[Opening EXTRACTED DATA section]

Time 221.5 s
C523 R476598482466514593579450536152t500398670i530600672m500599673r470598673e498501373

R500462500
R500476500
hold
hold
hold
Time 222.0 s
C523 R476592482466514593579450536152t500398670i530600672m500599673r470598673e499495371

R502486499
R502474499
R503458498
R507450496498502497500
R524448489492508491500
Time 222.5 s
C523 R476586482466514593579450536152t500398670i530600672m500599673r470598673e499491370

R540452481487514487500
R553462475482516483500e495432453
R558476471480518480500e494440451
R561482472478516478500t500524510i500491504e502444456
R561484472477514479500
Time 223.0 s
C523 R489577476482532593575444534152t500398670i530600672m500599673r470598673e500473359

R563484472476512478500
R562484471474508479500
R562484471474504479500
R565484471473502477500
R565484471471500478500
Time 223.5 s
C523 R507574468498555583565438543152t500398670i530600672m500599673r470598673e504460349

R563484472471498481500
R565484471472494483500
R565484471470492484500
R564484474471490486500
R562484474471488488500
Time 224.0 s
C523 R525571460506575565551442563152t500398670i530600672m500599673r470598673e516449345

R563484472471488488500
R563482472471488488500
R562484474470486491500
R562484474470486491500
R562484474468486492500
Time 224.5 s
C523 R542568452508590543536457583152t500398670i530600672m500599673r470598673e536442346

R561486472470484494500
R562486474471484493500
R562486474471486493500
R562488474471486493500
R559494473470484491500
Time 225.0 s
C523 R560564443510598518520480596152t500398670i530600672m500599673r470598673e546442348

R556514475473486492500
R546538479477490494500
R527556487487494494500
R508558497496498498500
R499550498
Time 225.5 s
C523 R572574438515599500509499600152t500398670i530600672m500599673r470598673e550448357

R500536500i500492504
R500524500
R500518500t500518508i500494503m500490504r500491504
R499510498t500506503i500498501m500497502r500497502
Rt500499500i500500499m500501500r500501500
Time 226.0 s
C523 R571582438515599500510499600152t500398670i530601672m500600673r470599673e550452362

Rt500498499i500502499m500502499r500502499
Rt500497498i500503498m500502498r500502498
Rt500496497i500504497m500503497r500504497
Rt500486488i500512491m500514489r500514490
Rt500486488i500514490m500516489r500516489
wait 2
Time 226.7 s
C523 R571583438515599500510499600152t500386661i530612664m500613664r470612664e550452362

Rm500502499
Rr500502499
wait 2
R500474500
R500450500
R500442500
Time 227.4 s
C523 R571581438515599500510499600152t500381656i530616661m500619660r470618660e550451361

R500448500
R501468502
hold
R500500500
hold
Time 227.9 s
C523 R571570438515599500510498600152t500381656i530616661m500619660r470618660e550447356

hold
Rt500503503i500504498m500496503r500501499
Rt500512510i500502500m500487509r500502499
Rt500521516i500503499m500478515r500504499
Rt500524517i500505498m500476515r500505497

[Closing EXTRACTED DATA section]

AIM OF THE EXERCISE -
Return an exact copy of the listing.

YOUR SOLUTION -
Time 221.5 s
C523 R476598482466514593579450536152t500398670i530600672m500599673r470598673e498501373

R500462500
R500476500
hold
hold
hold
Time 222.0 s
C523 R476592482466514593579450536152t500398670i530600672m500599673r470598673e499495371

R502486499
R502474499
R503458498
R507450496498502497500
R524448489492508491500
Time 222.5 s
C523 R476586482466514593579450536152t500398670i530600672m500599673r470598673e499491370

R540452481487514487500
R553462475482516483500e495432453
R558476471480518480500e494440451
R561482472478516478500t500524510i500491504e502444456
R561484472477514479500
Time 223.0 s
C523 R489577476482532593575444534152t500398670i530600672m500599673r470598673e500473359

R563484472476512478500
R562484471474508479500
R562484471474504479500
R565484471473502477500
R565484471471500478500
Time 223.5 s
C523 R507574468498555583565438543152t500398670i530600672m500599673r470598673e504460349

R563484472471498481500
R565484471472494483500
R565484471470492484500
R564484474471490486500
R562484474471488488500
Time 224.0 s
C523 R525571460506575565551442563152t500398670i530600672m500599673r470598673e516449345

R563484472471488488500
R563482472471488488500
R562484474470486491500
R562484474470486491500
R562484474468486492500
Time 224.5 s
C523 R542568452508590543536457583152t500398670i530600672m500599673r470598673e536442346

R561486472470484494500
R562486474471484493500
R562486474471486493500
R562488474471486493500
R559494473470484491500
Time 225.0 s
C523 R560564443510598518520480596152t500398670i530600672m500599673r470598673e546442348

R556514475473486492500
R546538479477490494500
R527556487487494494500
R508558497496498498500
R499550498
Time 225.5 s
C523 R572574438515599500509499600152t500398670i530600672m500599673r470598673e550448357

R500536500i500492504
R500524500
R500518500t500518508i500494503m500490504r500491504
R499510498t500506503i500498501m500497502r500497502
Rt500499500i500500499m500501500r500501500
Time 226.0 s
C523 R571582438515599500510499600152t500398670i530601672m500600673r470599673e550452362

Rt500498499i500502499m500502499r500502499
Rt500497498i500503498m500502498r500502498
Rt500496497i500504497m500503497r500504497
Rt500486488i500512491m500514489r500514490
Rt500486488i500514490m500516489r500516489
wait 2
Time 226.7 s
C523 R571583438515599500510499600152t500386661i530612664m500613664r470612664e550452362

Rm500502499
Rr500502499
wait 2
R500474500
R500450500
R500442500
Time 227.4 s
C523 R571581438515599500510499600152t500381656i530616661m500619660r470618660e550451361

R500448500
R501468502
hold
R500500500
hold
Time 227.9 s
C523 R571570438515599500510498600152t500381656i530616661m500619660r470618660e550447356

hold
Rt500503503i500504498m500496503r500501499
Rt500512510i500502500m500487509r500502499
Rt500521516i500503499m500478515r500504499
Rt500524517i500505498m500476515r500505497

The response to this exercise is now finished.